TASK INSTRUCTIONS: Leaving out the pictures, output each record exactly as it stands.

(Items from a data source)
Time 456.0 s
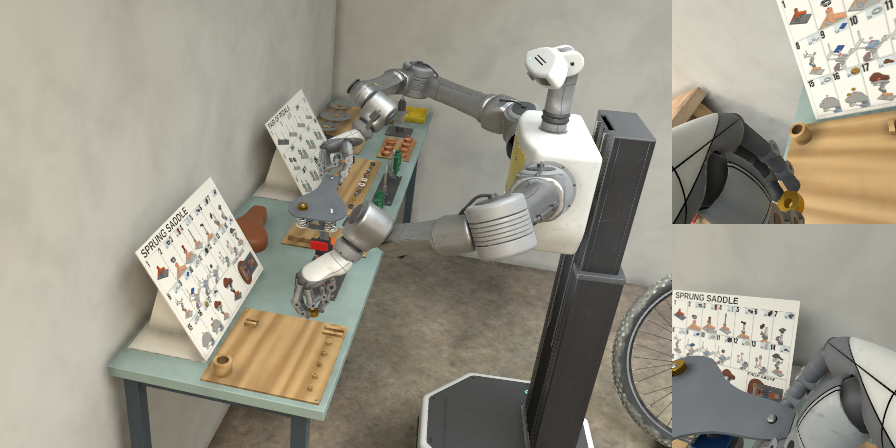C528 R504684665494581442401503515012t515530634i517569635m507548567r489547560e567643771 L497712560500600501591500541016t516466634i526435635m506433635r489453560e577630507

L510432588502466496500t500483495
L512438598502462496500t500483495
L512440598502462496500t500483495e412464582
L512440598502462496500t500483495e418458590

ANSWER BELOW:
Time 456.0 s
C528 R504684665494581442401503515012t515530634i517569635m507548567r489547560e567643771 L497712560500600501591500541016t516466634i526435635m506433635r489453560e577630507

L510432588502466496500t500483495
L512438598502462496500t500483495
L512440598502462496500t500483495e412464582
L512440598502462496500t500483495e418458590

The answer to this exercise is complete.